The Uptime Institute’s recent global survey of more than 1,000 data centre executives shows that minimising the risk of power outages is still a high priority for data centre managers, but what are the main factors that need to be tackled to avoid such disasters? According to the Uptime Institute, the reason is much more complex than simply ‘human error’ and all too often the issues go much deeper within an organisation.
“There have been some high-profile outages in older facilities and I would question the original commissioning of these sites,” said Phil Collerton, managing director of the Uptime Institute in Europe, Middle East and Africa.
“Some of the data centres that have had problems in the UK were commissioned late 90s or early 2000s, when there was starting to be a squeeze on spending, so I would question how rigorous the commissioning was. Usually, when building a data centre, you are running to a tight time-scale and you have a date for going live. As the finish date gets closer, there may be delays, so you end up squeezing the three-week commissioning and integrated systems testing.
“This is one area that people should never cut back on. There are so many things that happen five or 10 years later that can be traced back to incomplete, poor and badly recorded commissioning.”

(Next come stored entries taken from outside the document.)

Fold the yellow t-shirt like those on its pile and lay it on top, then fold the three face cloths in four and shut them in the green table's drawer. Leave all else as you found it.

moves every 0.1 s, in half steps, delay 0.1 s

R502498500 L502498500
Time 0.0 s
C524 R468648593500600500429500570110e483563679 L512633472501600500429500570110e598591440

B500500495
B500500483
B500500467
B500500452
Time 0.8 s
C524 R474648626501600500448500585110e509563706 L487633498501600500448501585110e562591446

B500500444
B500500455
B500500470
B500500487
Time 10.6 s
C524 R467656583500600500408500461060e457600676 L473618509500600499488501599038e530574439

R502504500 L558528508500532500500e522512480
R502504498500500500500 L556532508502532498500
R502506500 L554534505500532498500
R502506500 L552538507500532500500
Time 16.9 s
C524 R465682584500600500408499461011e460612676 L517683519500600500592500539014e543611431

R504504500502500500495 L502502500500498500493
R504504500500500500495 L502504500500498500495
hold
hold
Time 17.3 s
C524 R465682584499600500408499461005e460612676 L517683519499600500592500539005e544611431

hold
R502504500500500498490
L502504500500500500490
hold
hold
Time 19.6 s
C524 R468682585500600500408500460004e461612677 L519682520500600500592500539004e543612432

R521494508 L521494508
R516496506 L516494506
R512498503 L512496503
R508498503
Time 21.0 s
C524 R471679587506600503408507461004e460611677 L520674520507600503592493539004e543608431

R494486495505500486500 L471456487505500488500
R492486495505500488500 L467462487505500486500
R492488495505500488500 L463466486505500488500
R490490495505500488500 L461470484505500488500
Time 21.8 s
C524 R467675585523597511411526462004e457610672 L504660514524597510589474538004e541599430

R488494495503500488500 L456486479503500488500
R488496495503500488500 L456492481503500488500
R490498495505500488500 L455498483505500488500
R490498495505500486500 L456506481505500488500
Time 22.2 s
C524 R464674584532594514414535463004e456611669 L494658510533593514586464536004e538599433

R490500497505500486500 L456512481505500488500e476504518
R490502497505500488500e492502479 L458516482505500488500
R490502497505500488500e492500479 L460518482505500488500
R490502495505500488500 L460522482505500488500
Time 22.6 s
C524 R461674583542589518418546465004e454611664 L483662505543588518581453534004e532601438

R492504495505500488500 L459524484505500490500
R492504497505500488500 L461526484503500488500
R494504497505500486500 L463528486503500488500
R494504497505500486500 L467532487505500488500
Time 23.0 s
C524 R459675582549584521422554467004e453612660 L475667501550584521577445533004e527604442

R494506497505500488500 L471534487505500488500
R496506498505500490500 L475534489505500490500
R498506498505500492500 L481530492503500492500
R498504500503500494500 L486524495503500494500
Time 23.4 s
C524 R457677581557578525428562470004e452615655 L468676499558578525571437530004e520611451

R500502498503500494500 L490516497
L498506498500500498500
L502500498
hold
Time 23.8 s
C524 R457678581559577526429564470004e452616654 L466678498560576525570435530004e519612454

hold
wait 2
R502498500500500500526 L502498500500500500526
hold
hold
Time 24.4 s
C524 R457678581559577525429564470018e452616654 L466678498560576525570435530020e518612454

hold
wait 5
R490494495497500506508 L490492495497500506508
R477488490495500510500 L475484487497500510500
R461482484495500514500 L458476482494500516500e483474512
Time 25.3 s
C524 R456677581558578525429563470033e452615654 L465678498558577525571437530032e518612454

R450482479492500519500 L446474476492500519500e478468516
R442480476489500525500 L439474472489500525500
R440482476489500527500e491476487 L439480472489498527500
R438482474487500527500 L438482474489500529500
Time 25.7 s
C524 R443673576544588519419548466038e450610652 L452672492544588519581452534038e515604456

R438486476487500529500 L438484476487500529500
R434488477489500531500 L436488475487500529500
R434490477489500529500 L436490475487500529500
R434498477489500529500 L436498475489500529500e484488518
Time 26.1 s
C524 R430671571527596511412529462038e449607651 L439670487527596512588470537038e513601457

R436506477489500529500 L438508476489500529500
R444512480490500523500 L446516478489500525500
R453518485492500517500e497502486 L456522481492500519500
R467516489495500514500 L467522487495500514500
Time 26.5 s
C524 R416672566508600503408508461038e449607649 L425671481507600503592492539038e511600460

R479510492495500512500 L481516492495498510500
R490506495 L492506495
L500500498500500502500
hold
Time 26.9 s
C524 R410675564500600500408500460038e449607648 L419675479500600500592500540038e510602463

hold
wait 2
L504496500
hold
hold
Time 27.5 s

Another problem area for some older facilities is maintenance. Although there are schedules stipulated by the manufacturers of data centre infrastructure, in times of hardship, it can be tempting to cut back and defer maintenance.
“This can come back to bite you,” warned Collerton. “If we find a lot of planned maintenance has been cancelled, when we are certifying a data centre, this always raises a red flag…These patterns lead to bad practice and failures down the road.”
Often data centre failures are attributed to human error and this may refer to the fact that an operator ‘pressed the wrong button’ or perhaps didn’t react properly. But Collerton points out that their action is at the end of a whole chain of events starting at the very top with management decisions on budgets, staffing, training, maintenance and a whole host of other factors, that culminate in something going wrong.
“It is often the operator that is blamed, but it is not necessarily their fault,” said Collerton.
He pointed out that, at newer sites, outages are often due to cutting corners during the building of the data centre: “The design may be fine when it is handed over to the construction company but when it is being implemented they may see ways of saving money or they may add in ‘value engineering’.
“Suddenly, it is not the same as the original design. You may find you are trying to fix something when the documentation is wrong. When I used to build data centres, I would have someone walk around the facility every day to check what has been done.
“Often you would find things that have been ‘botched’ or changed. Data centres need to be vigilant during construction, commission adequately, and, above all else, maintain the site properly. It is a false economy to cut corners,” Collerton concluded.